Rather than dominate a single technology and rely on others for additional parts, some industry giants want the whole enchilada and are creating a single integrated technology stack tuned for dynamic infrastructure.

Jon Oltsik
Jon Oltsik is a senior analyst at the Enterprise Strategy Group. He is not an employee of CNET.
Jon Oltsik
2 min read

In the past few months, Cisco announced its UCS server platform, Oracle announced its intent to acquire Sun Microsystems, and IBM entered into an agreement to rebrand and sell Brocade Ethernet switches. Hmm, so a network company entered the server market, a software firm jumped into hardware, and a traditional systems company decided it needed to put its name on a networking component.

Why the land grab? Rather than dominate a single or multiple technology layers and rely on others for additional parts and systems integration, these industry behemoths want the whole enchilada including the virtualization layer, operating system, server hardware, networking, and storage--a single integrated technology stack tuned for dynamic infrastructure. Ironically, cloud computing will run on modern day VAX clusters with an integrated stack just like Digital offered back in the early 1990s. What's old is new again.

The integrated technology stack won't happen overnight, but it seems clear that the big dogs are headed in this direction. What does this mean for the rest of the industry and IT? Here are a few thoughts:

1. Infrastructure intelligence moves to virtual machines. In an integrated stack world, each physical server will contain hundreds of servers running on multiple network segments. This transition means that all of the physical appliances manipulating IP packets along their journey will have to run in software as virtual machines. This will help the environment but it changes the way software and IT infrastructure is developed, delivered, priced, and supported.

2. Management and operations takes on a complex physical-to-virtual flavor. Today's networks may be complex but configuration changes, upgrades, and new devices still require a person to plug wires into ports. When physical devices are replaced by virtual alternatives, all hell could break loose. Tight IT operations processes will help but invisible IT issues like IP address management, network design, and traffic management get a heck of a lot more complicated. My suspicion is that these problems rear their ugly heads before management tools catch up.

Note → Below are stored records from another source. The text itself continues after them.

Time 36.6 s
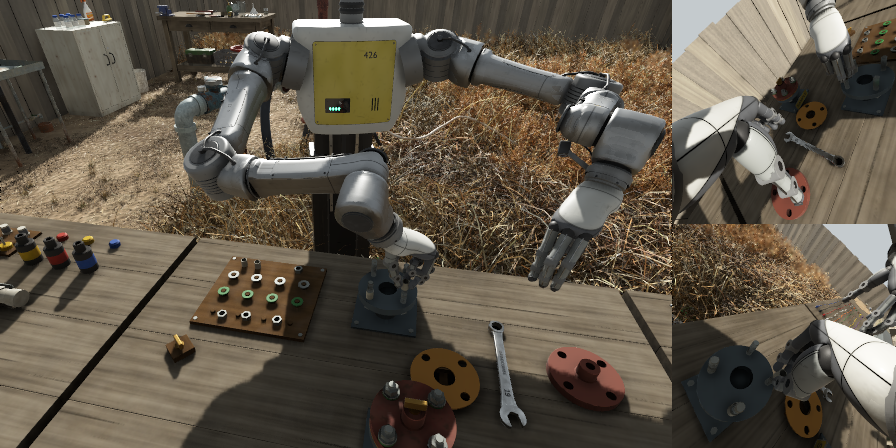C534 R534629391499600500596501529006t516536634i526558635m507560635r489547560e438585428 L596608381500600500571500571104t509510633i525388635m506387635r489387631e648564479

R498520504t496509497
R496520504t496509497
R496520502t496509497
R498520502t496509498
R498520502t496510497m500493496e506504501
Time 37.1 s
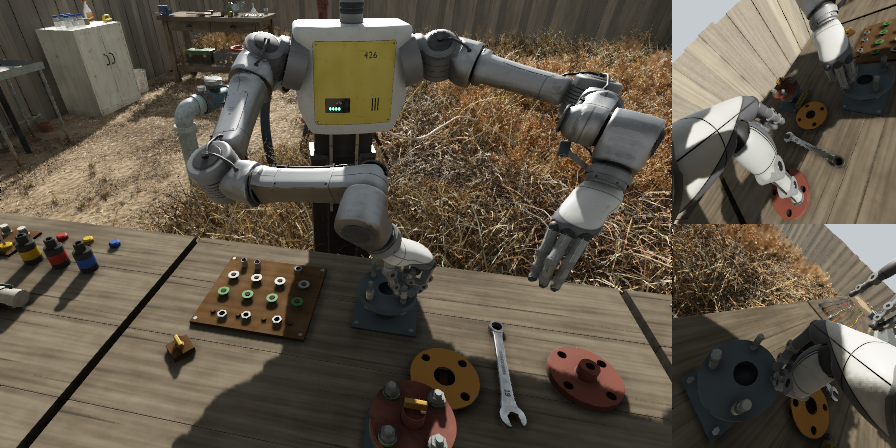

3. IT skills merge quickly. In the near future, IT personnel with integrated technology stack expertise will be worth their weight in gold while those clinging to horizontal system, networking, and storage skills will find fewer and fewer jobs available.

4. Applications have to learn to play. Applications tend to believe that they own all of the system resources, but this won't work when virtualization and dynamic capabilities are baked into the integrated stack. Application requirements, service level agreements (SLAs), and resource needs must be shared with the integrated technology stack so it can be responsive to the applications and ultimately the business.